Thanks for the review. I took this approach of swapping because
it would be easy to figure out the target address of the branch.
If we don't swap the packet synthesis, then we must decode the
actual instruction to get the branch target address.
IMHO, this would be a complex change.

Since the swapping approach is meant to solve issue 2) I will
split the patch while posting the next version.

> 
> I'm seeing some differences in the output related to the PID that's
> assigned to a sample and some of the addresses that aren't explained by
> the commit message. Also there is no corresponding change to
> cs_etm__synth_branch_sample(), which is also using prev_packet etc so
> I'm wondering if that's correct now without the swap?
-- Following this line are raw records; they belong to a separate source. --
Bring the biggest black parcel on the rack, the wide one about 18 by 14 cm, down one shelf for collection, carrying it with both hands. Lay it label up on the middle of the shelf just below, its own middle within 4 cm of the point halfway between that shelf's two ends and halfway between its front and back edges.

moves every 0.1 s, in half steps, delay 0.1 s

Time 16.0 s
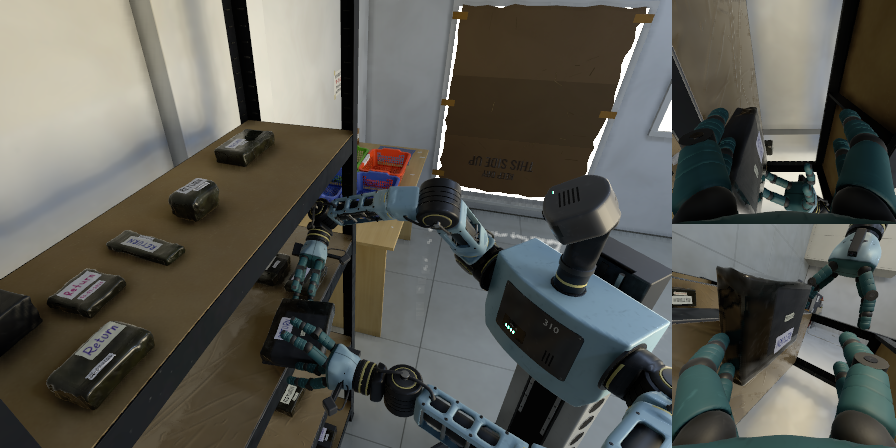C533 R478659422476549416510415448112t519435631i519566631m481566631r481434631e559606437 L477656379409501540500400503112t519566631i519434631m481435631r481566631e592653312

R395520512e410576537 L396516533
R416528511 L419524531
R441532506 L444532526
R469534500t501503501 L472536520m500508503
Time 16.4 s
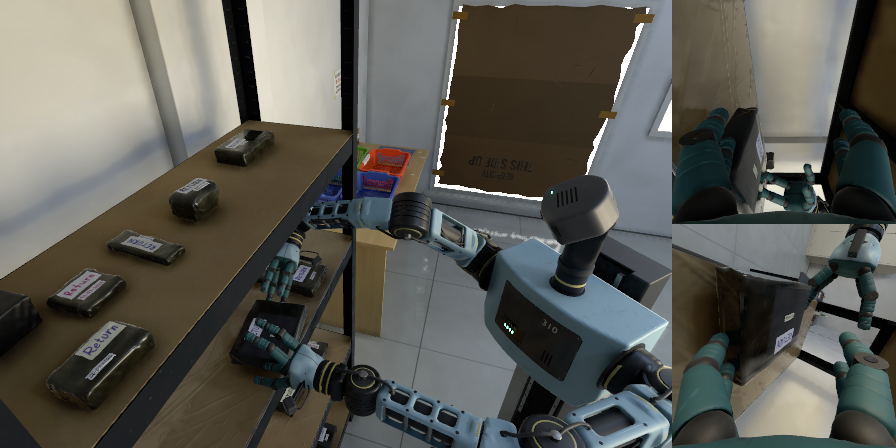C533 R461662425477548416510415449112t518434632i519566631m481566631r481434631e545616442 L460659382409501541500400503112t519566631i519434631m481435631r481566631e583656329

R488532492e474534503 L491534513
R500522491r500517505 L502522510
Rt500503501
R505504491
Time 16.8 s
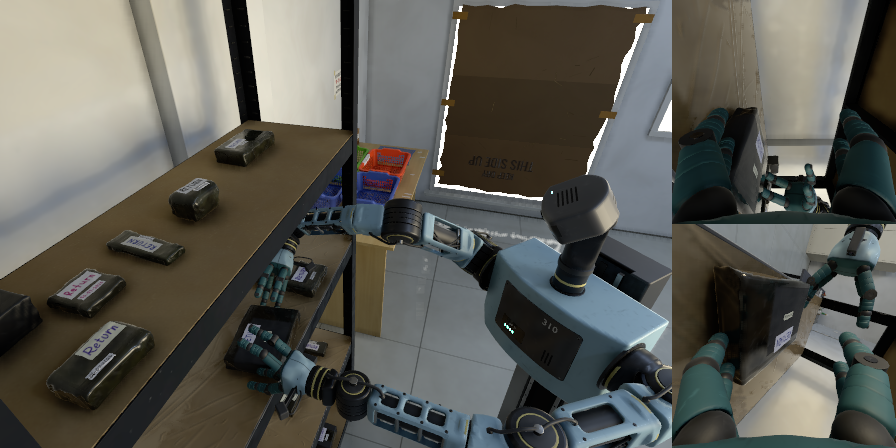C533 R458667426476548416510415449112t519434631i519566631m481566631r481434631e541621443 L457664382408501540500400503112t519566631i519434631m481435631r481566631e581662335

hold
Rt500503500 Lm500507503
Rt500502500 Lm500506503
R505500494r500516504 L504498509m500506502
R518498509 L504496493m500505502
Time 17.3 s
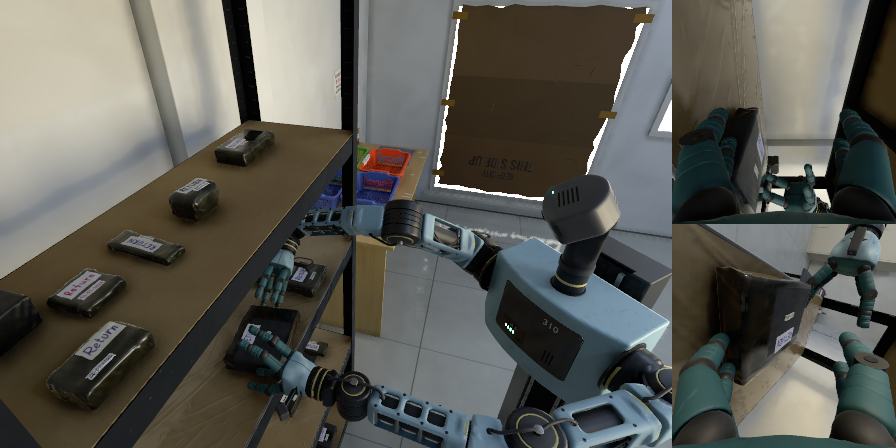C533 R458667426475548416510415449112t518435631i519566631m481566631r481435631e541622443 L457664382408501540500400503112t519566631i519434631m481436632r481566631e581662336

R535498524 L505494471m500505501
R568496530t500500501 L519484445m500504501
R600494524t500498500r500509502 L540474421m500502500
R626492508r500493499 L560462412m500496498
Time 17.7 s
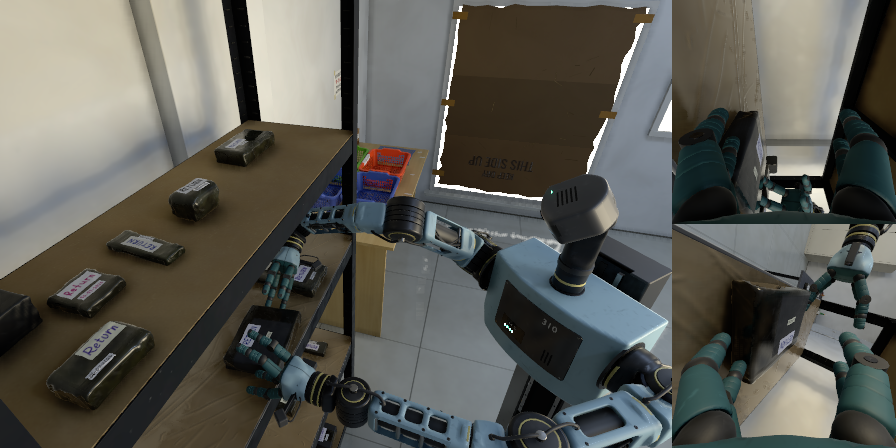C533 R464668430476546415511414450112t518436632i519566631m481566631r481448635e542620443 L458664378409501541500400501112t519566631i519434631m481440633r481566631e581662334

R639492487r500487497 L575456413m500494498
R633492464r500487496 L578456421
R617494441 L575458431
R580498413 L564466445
That function gets
> used with the default itrace options or itrace=b
IMHO the existing way to handle itrace=b or itrace is correct and
does not need any change since we are interested in only the last and
first instruction from tidq->prev_packet and tidq->packet respectively,
to generate the branching information.

> 
> For example if I run 'perf script --itrace=i100ns' and diff the output
> before and after your change I see a difference even though branch and
> instruction info isn't printed, so I wouldn't expect to see any changes.
> This is on a systemwide recording of a system under load.
Yes, the "tr start" mnemonic isn't printed in the flags column, but
rest of columns are the same. Will fix this in the next version.

If you have observed any other differences, can you please share them ?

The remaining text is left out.